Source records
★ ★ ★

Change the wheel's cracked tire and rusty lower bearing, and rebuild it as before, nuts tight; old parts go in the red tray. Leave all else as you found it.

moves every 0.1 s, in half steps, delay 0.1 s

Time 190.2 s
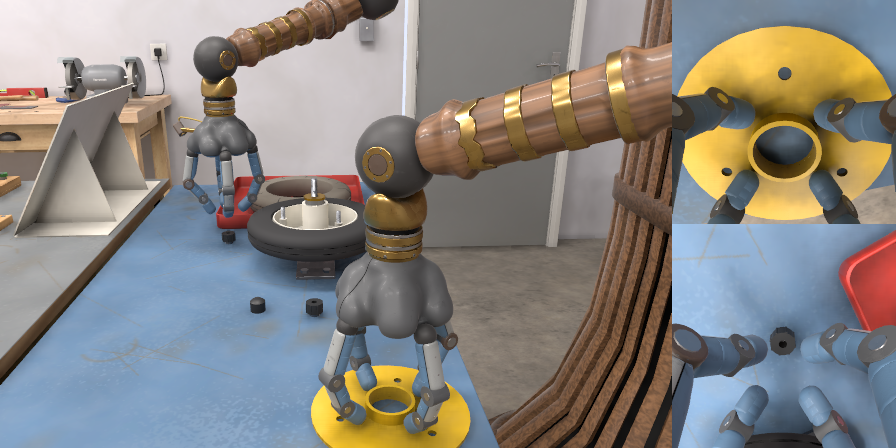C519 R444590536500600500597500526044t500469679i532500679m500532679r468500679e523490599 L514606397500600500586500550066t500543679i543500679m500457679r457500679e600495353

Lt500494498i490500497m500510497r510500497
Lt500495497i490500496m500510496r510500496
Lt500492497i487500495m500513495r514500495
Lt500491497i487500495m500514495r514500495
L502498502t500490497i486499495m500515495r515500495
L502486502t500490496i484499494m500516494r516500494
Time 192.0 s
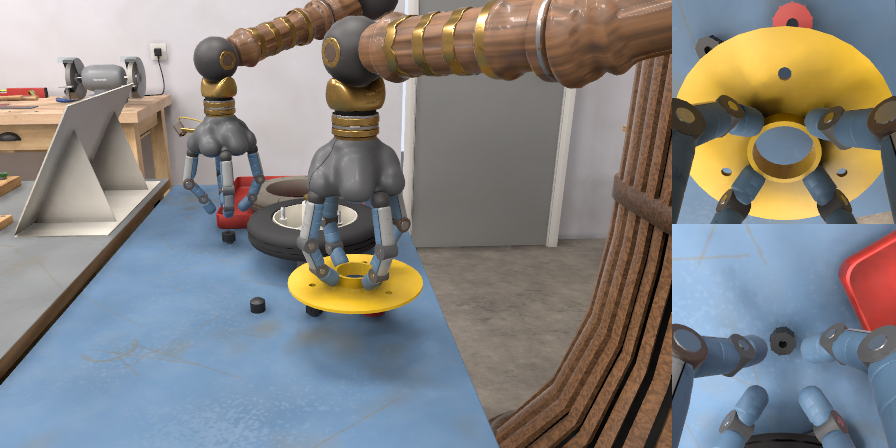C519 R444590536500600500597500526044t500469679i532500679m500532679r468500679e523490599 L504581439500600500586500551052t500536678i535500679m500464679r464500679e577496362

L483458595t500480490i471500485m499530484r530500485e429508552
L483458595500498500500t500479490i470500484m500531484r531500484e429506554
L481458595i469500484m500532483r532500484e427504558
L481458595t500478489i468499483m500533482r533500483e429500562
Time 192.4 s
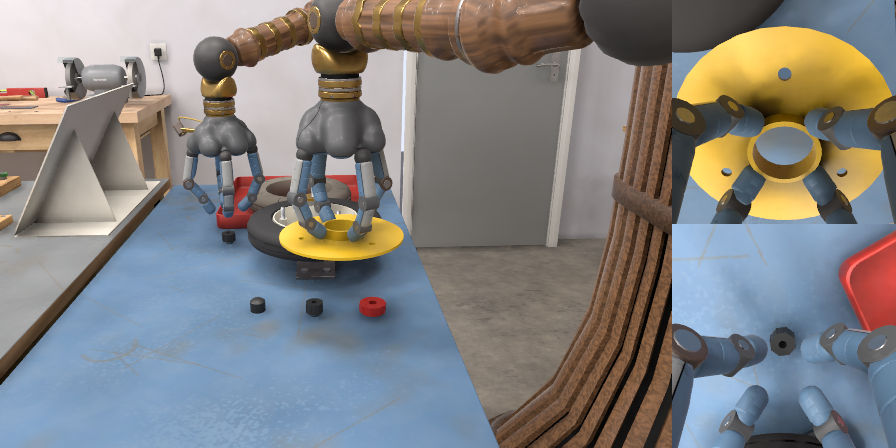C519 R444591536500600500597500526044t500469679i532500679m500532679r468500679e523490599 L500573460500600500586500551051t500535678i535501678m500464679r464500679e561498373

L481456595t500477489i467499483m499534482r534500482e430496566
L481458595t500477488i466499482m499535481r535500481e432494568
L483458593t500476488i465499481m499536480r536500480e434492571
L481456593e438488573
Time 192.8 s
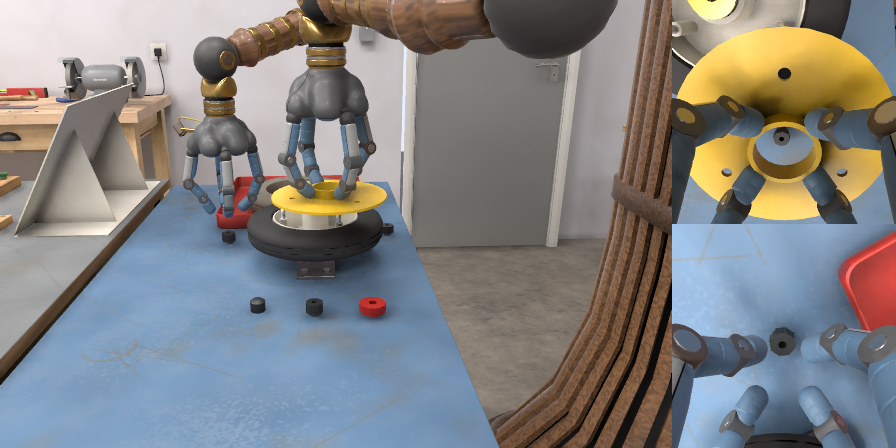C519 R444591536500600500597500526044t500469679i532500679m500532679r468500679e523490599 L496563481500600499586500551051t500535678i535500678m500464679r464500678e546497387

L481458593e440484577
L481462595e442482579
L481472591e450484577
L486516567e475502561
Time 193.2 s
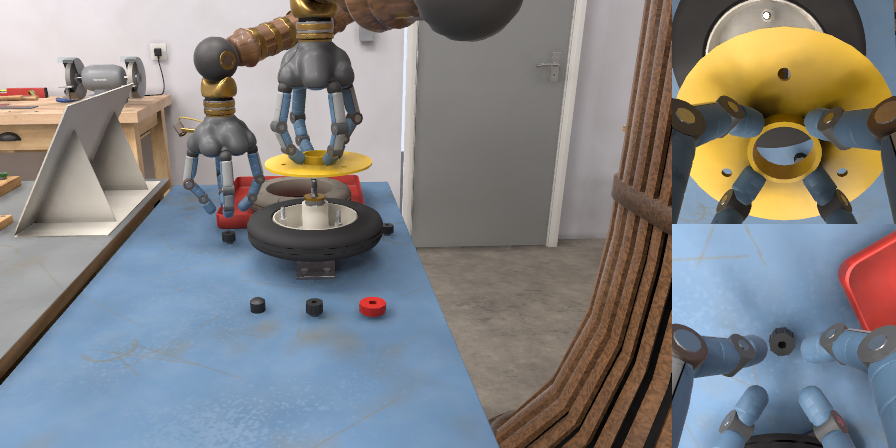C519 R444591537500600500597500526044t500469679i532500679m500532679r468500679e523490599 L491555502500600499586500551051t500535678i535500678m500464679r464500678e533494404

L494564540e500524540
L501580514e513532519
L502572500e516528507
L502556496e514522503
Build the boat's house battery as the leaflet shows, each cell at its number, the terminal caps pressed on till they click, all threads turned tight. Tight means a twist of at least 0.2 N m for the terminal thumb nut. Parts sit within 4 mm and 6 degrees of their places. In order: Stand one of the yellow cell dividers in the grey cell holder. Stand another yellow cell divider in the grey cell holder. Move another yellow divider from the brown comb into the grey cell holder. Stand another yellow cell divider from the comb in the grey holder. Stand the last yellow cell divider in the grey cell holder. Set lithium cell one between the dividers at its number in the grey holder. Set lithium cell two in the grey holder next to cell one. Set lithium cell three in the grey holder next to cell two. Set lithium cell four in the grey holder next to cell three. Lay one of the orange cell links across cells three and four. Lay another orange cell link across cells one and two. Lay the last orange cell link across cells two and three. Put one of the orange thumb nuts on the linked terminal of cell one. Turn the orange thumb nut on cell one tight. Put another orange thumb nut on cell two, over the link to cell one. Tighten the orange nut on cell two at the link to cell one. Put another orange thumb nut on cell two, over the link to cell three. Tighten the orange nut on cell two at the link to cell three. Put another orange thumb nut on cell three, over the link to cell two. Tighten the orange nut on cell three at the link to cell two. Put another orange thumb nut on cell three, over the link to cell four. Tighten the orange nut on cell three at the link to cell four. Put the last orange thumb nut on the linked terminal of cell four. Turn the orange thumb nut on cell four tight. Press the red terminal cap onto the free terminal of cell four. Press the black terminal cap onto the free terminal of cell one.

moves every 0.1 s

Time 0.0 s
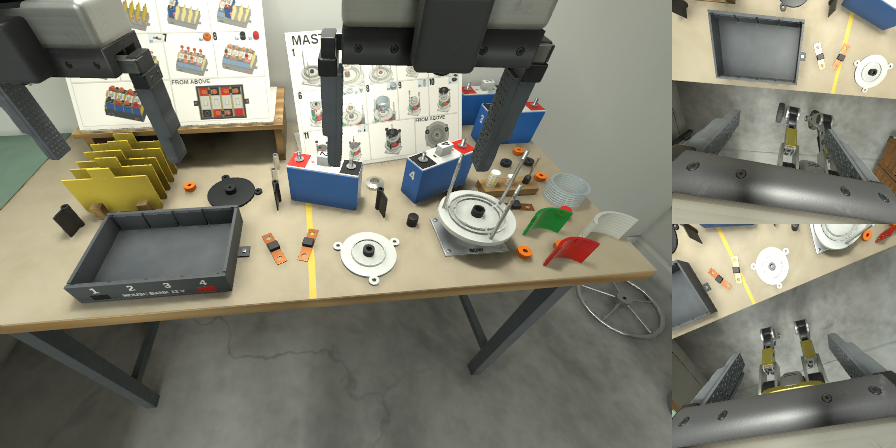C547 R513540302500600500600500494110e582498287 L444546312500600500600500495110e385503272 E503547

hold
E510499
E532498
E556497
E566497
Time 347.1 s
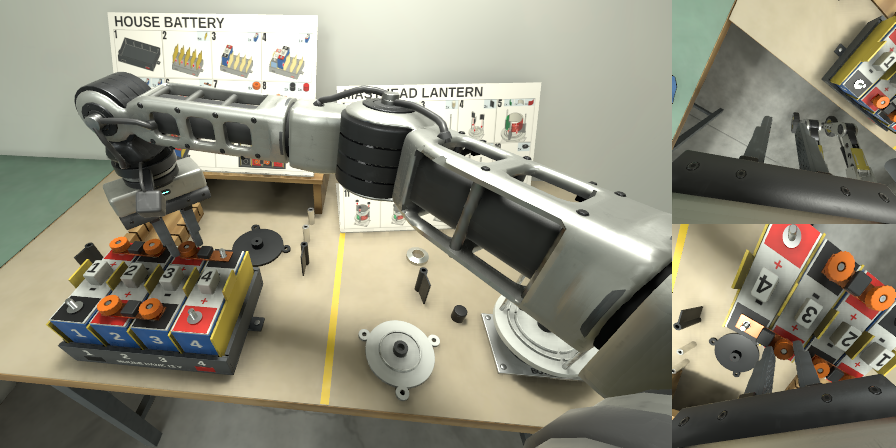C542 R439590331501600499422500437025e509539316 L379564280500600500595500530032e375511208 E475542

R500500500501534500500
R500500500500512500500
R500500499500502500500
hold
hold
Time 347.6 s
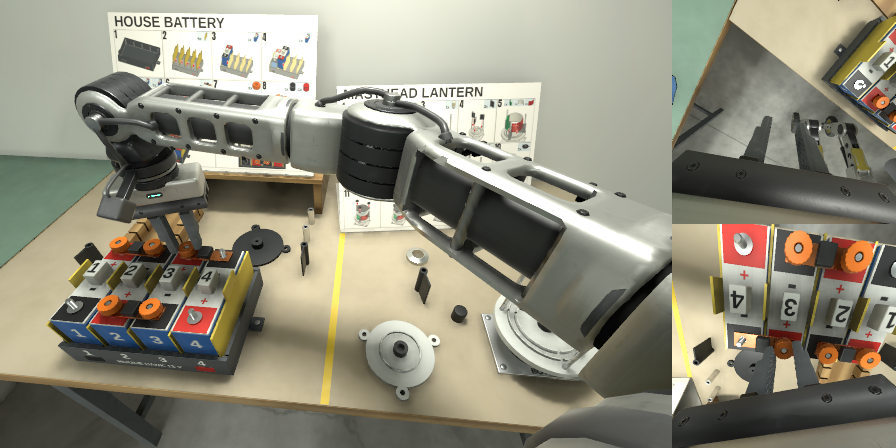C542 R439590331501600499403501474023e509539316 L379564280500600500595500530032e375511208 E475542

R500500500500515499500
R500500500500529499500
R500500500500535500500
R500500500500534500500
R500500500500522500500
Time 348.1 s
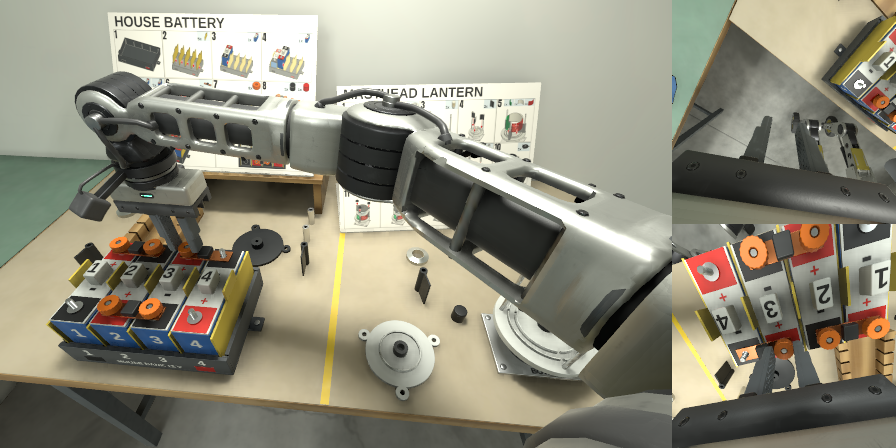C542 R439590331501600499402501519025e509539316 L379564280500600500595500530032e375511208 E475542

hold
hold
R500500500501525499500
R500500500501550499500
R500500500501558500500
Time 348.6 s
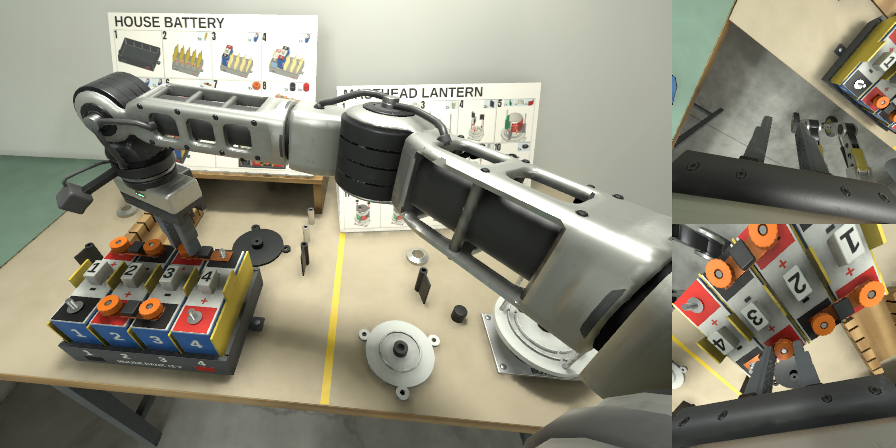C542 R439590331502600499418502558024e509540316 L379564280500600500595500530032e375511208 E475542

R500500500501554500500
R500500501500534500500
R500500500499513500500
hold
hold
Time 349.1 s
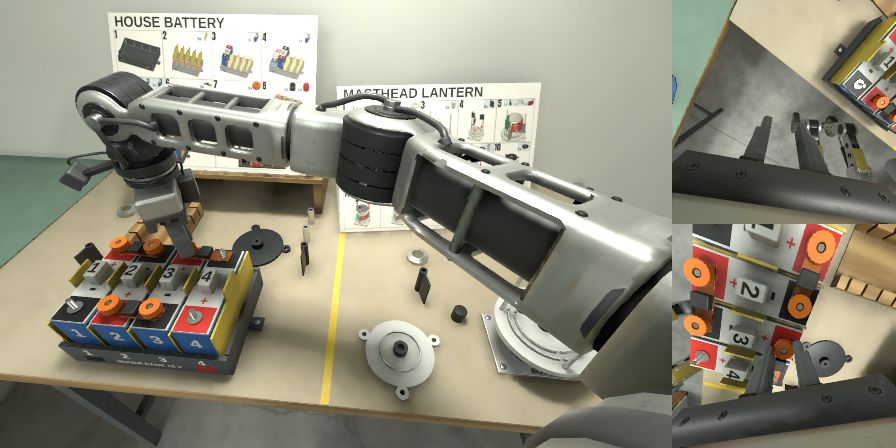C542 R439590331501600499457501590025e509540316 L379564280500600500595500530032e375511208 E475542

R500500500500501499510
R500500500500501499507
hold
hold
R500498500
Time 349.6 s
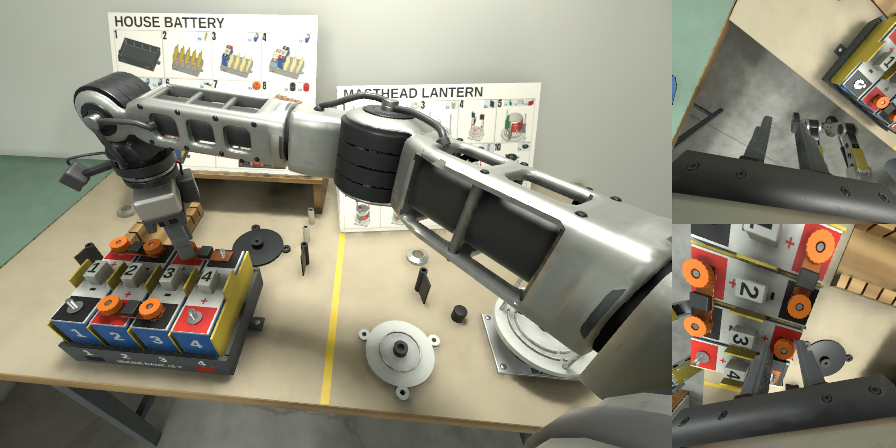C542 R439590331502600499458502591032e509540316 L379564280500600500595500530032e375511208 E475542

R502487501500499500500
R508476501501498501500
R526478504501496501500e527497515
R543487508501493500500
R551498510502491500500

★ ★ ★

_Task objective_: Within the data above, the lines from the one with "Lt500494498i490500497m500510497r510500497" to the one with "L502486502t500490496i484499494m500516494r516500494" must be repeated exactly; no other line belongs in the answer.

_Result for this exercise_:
Lt500494498i490500497m500510497r510500497
Lt500495497i490500496m500510496r510500496
Lt500492497i487500495m500513495r514500495
Lt500491497i487500495m500514495r514500495
L502498502t500490497i486499495m500515495r515500495
L502486502t500490496i484499494m500516494r516500494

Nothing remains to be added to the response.